I hope you can reflect on this and take their feedback and mine to heart. I don't believe that you are a mediocre developer, you have the coding skills. There is more to being a developer than cranking out code, so work on those aspects and you will be fine.

 

As someone who has done a lot of interviewing over the past few years, I concur with some points. We give candidates very strict guidelines on what we expect from the submission, both in terms of scope and style, so ignoring that is definitely a red flag.

That said our exercise is a lot more manageable since it's a task that can be done without any external libraries (this is in fact a requirement) in anywhere between 2-6h depending on skill level and attention to detail.

 

Hey Michael, would you like to share more details about your test case?

The external library is intentionally part of our requirement. There are a ton of libraries to validate IBANs. How will the candidate chose between them? Will they use one at all or implement an already solved problem again reinventing the wheel, etc.

 

I would like to clarify few things:

Since when doing well in a task and going beyond sounds bad?

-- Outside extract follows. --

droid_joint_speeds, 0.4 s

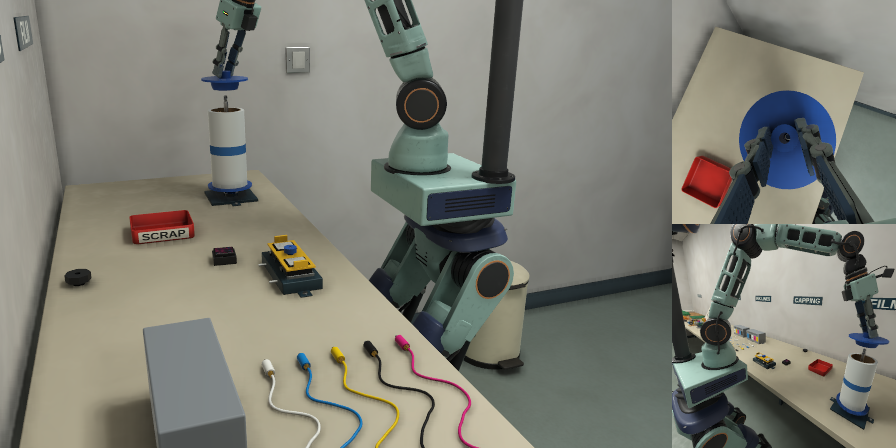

Words like "gotta", "gonna", "cuz", ":D", "!?", "lemme", and emojis.

I was explicitly asked to avoid formalities (with a smile emoji):

formal

but if it didn't clearly show your progression then you did not meet this challenge. The email the next day saying "I'm almost done" and "Gonna review the requirements to see if I missed something" raises concern for me that you did not do that

For the sake of conciseness, I didn't share how I approached the task:

done

There is more to being a developer than cranking out code

Yeah, there is the "dealing with humans" aspect, which they might be super bad at.

 

This is one lesson I learnt over time because of a great feedback from a company in Germany. Even when they made it clear upfront I didn't manke the cut. They spent time on both written and video interview-styled feedback. That was very valuale time. I realised all of the negative feedbacks came from the extra stuffs I was trying to do.At least 90%. Like I tried to deploy to Heroku but couldn't, then just used firebase instead. I left some heroku related files.I implemented a complex modal I wasn't asked.It turned out to have the most criticsm.

At that point, I had very little experience and was always trying to impress. It backfired every single time.